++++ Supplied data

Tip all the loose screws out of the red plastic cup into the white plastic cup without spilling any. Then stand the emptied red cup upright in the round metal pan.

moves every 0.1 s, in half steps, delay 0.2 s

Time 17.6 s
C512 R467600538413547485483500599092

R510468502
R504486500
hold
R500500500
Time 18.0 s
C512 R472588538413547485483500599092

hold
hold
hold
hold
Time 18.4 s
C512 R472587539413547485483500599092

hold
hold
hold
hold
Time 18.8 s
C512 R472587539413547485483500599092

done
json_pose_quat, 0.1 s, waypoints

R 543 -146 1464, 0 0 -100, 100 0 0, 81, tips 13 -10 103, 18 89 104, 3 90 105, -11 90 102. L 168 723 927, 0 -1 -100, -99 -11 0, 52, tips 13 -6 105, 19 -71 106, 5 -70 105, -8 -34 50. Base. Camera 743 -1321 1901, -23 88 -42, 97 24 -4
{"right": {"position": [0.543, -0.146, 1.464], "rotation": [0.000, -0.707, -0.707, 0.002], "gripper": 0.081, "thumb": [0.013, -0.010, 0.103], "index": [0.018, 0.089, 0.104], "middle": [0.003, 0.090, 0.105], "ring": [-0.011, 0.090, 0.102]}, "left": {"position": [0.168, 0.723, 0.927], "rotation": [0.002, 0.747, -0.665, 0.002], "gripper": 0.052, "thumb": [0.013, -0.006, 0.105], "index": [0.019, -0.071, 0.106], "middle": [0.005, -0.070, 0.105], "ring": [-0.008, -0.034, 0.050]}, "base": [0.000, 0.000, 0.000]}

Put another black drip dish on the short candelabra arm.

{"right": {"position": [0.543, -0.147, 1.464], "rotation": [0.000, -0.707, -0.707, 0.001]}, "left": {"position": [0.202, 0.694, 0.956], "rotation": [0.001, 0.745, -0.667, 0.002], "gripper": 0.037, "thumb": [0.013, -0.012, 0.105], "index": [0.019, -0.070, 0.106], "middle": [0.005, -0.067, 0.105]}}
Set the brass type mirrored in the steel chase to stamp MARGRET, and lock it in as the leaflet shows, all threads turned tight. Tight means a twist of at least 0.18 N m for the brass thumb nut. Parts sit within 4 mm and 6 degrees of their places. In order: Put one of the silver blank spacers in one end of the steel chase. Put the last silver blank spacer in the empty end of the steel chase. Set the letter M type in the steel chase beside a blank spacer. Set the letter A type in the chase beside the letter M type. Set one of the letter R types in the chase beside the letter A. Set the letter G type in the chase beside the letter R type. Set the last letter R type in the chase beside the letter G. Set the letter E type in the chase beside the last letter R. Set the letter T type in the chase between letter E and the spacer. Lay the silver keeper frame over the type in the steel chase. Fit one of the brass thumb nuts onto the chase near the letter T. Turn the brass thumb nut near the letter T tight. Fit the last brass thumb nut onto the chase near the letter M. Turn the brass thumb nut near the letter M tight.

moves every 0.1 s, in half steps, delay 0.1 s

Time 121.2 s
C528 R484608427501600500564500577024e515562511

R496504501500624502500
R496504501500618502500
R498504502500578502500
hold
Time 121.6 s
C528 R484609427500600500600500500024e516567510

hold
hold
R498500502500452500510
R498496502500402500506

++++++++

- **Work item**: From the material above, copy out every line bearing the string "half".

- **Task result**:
moves every 0.1 s, in half steps, delay 0.2 s
moves every 0.1 s, in half steps, delay 0.1 s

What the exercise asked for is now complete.